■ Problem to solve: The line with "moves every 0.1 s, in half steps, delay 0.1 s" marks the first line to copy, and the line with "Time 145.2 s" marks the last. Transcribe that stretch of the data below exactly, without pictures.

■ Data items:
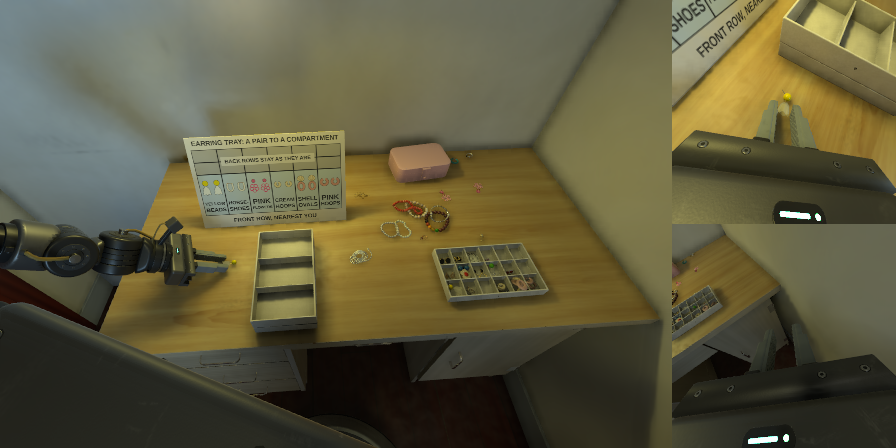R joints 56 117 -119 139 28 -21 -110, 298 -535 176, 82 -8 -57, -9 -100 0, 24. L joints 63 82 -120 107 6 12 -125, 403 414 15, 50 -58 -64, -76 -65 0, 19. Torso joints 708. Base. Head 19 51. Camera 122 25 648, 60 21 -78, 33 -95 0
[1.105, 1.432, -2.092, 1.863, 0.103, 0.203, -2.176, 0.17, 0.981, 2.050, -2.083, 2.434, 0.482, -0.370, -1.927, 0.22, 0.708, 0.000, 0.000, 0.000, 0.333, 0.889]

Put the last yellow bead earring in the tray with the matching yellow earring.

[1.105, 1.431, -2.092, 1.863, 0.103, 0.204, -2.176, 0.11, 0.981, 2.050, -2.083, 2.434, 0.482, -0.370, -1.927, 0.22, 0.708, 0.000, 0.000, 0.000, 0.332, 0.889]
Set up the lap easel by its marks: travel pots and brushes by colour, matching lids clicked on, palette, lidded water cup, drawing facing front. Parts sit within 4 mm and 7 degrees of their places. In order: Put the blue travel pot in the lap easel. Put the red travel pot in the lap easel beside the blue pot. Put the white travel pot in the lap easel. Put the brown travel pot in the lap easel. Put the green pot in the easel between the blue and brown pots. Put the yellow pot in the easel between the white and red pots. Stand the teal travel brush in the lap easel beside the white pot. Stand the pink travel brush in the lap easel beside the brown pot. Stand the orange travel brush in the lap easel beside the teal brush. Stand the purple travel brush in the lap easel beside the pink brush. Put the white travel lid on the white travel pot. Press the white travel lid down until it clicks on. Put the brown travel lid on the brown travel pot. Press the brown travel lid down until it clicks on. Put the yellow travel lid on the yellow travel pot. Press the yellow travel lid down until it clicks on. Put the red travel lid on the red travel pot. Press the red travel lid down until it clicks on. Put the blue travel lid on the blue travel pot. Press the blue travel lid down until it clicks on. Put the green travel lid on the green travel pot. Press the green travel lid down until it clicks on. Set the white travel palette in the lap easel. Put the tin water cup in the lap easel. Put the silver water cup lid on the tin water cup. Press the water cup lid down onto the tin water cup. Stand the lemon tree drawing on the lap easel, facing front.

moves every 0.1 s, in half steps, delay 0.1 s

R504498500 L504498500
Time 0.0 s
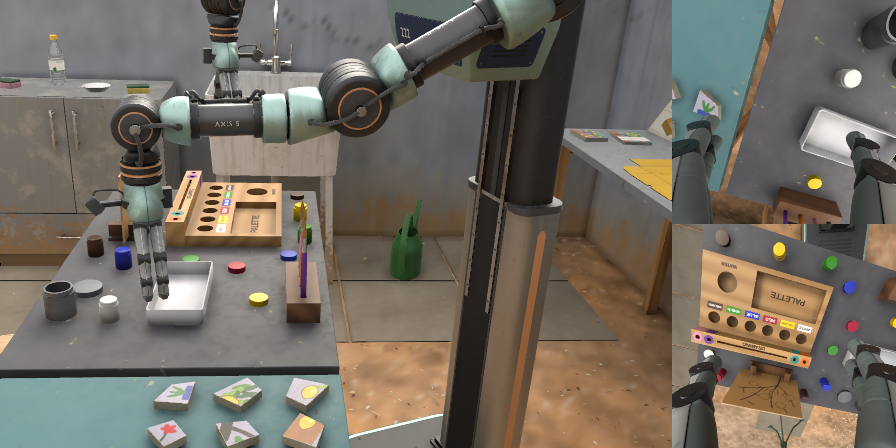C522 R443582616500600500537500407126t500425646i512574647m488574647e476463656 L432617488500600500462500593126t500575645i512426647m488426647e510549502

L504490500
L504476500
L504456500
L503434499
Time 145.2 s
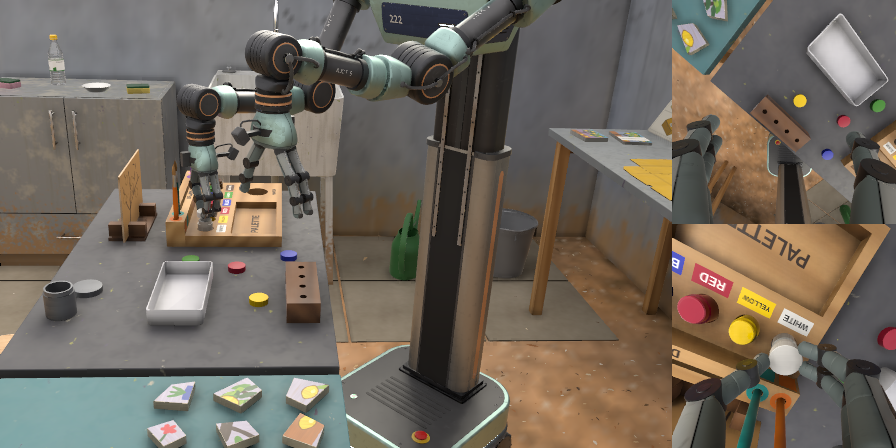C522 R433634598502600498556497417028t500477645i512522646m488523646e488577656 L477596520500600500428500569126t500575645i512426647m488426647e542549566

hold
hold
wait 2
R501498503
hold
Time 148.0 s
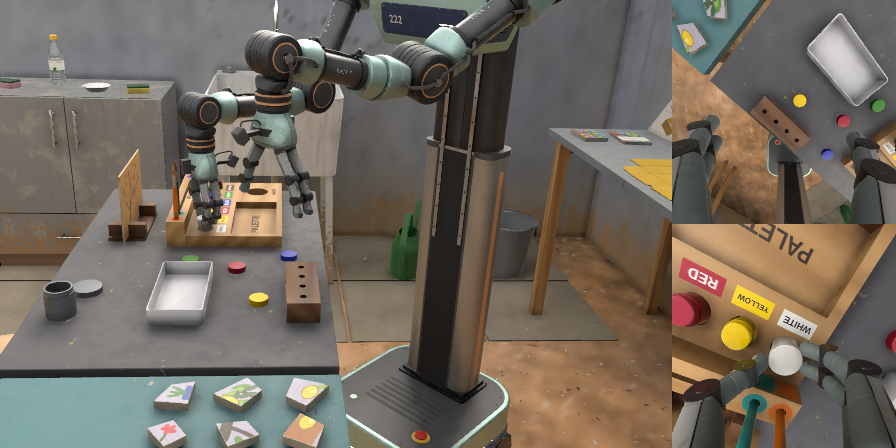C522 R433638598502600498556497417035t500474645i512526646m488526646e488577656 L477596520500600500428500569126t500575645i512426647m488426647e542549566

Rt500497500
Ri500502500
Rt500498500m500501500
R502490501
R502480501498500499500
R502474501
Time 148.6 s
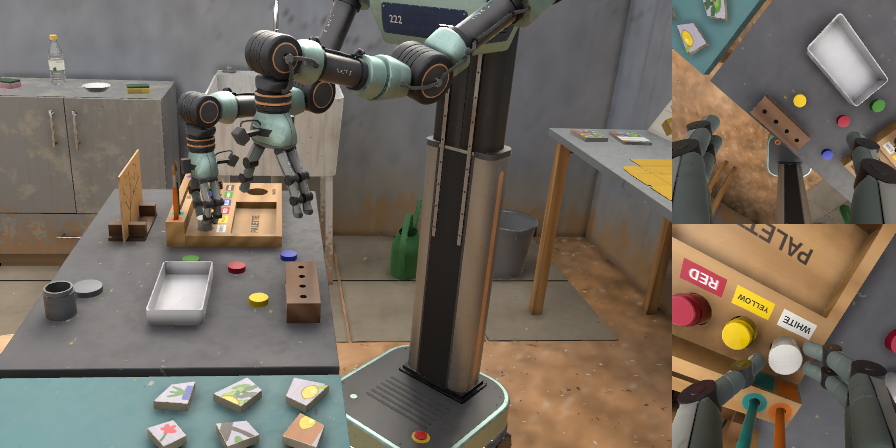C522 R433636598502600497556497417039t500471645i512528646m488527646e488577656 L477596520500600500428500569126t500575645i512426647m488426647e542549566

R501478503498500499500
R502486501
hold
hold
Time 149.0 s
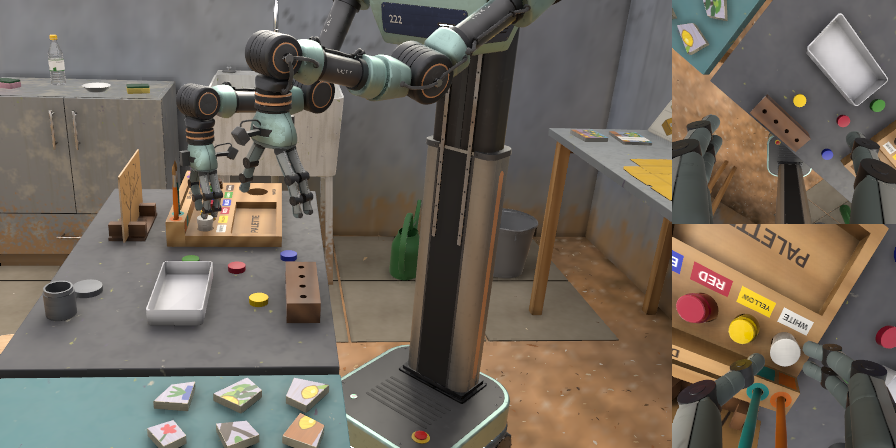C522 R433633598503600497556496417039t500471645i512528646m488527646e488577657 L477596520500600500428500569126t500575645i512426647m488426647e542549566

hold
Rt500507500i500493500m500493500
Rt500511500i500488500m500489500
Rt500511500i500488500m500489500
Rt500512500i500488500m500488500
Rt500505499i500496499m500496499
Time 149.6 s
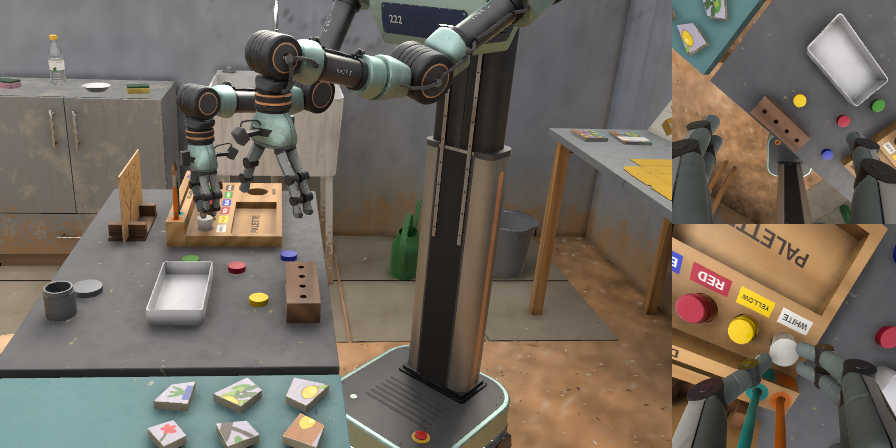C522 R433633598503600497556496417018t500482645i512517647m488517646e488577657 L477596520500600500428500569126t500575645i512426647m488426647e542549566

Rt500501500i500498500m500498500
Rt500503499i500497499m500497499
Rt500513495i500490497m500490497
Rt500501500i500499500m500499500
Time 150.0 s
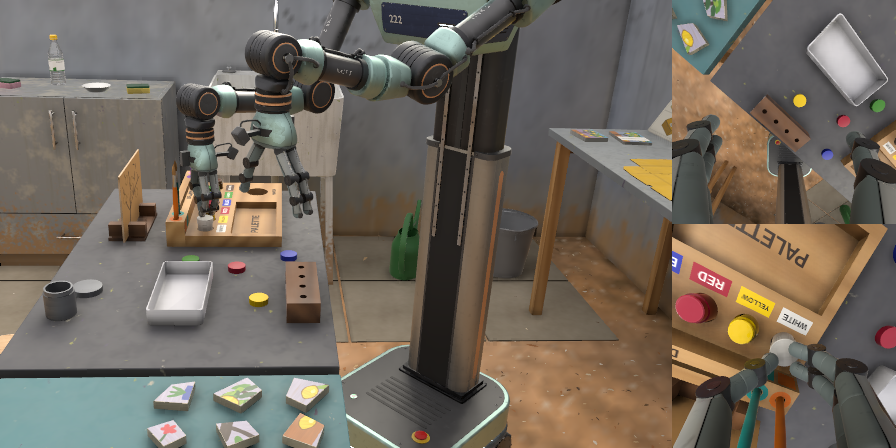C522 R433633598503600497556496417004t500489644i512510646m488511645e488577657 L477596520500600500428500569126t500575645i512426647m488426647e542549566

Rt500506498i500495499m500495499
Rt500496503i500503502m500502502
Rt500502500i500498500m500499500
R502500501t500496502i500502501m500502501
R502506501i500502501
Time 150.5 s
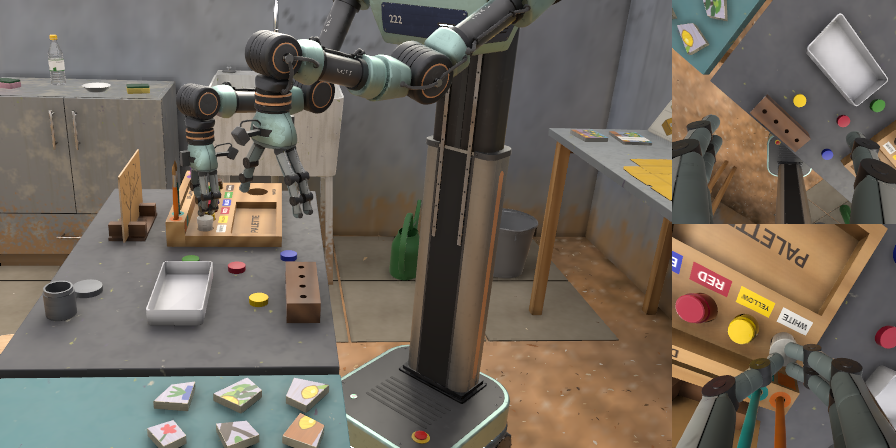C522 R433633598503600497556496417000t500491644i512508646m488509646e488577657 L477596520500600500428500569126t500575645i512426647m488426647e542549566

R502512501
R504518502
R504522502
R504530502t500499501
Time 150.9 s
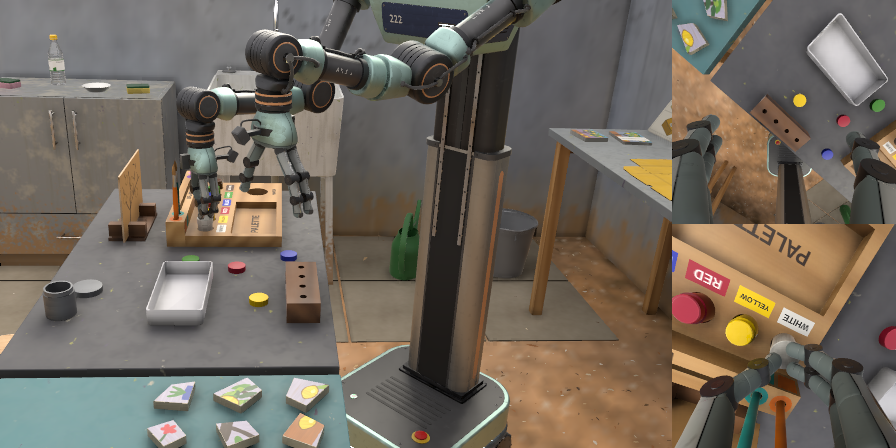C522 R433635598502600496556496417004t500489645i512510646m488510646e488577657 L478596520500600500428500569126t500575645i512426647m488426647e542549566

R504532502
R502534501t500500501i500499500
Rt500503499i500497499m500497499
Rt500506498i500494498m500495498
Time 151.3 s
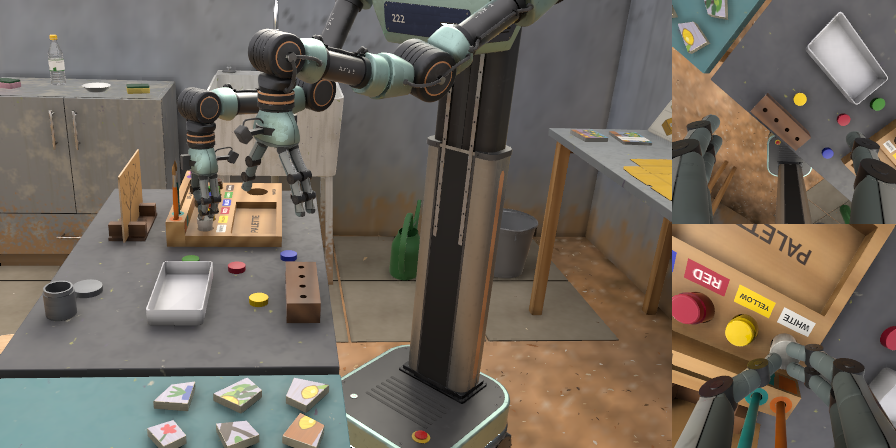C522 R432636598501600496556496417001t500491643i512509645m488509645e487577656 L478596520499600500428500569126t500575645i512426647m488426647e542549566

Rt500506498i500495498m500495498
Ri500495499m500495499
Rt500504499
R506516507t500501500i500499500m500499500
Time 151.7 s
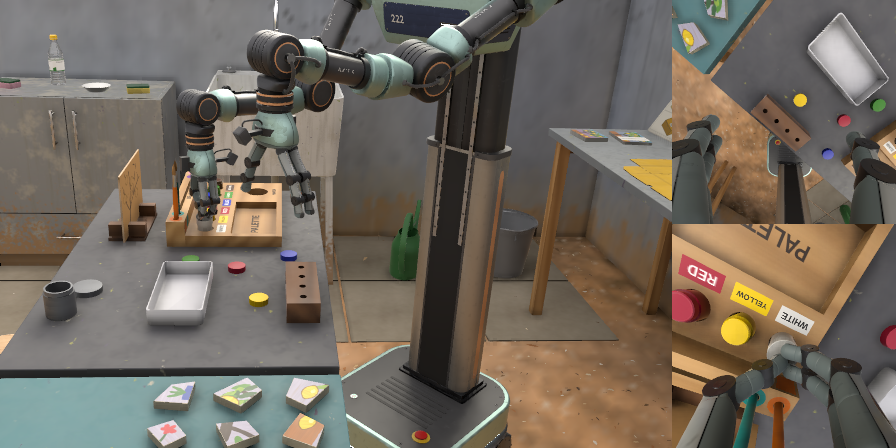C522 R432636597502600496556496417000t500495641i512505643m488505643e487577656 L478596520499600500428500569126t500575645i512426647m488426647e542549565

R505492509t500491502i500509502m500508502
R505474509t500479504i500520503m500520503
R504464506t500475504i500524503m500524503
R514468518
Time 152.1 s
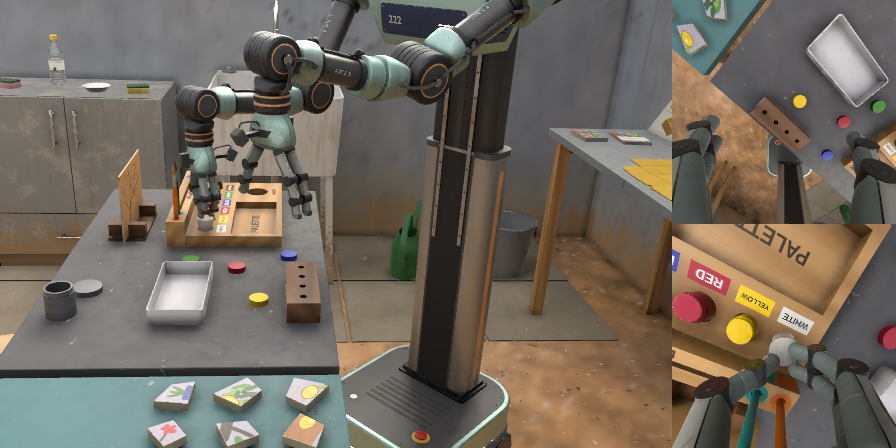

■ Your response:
moves every 0.1 s, in half steps, delay 0.1 s

R504498500 L504498500
Time 0.0 s
C522 R443582616500600500537500407126t500425646i512574647m488574647e476463656 L432617488500600500462500593126t500575645i512426647m488426647e510549502

L504490500
L504476500
L504456500
L503434499
Time 145.2 s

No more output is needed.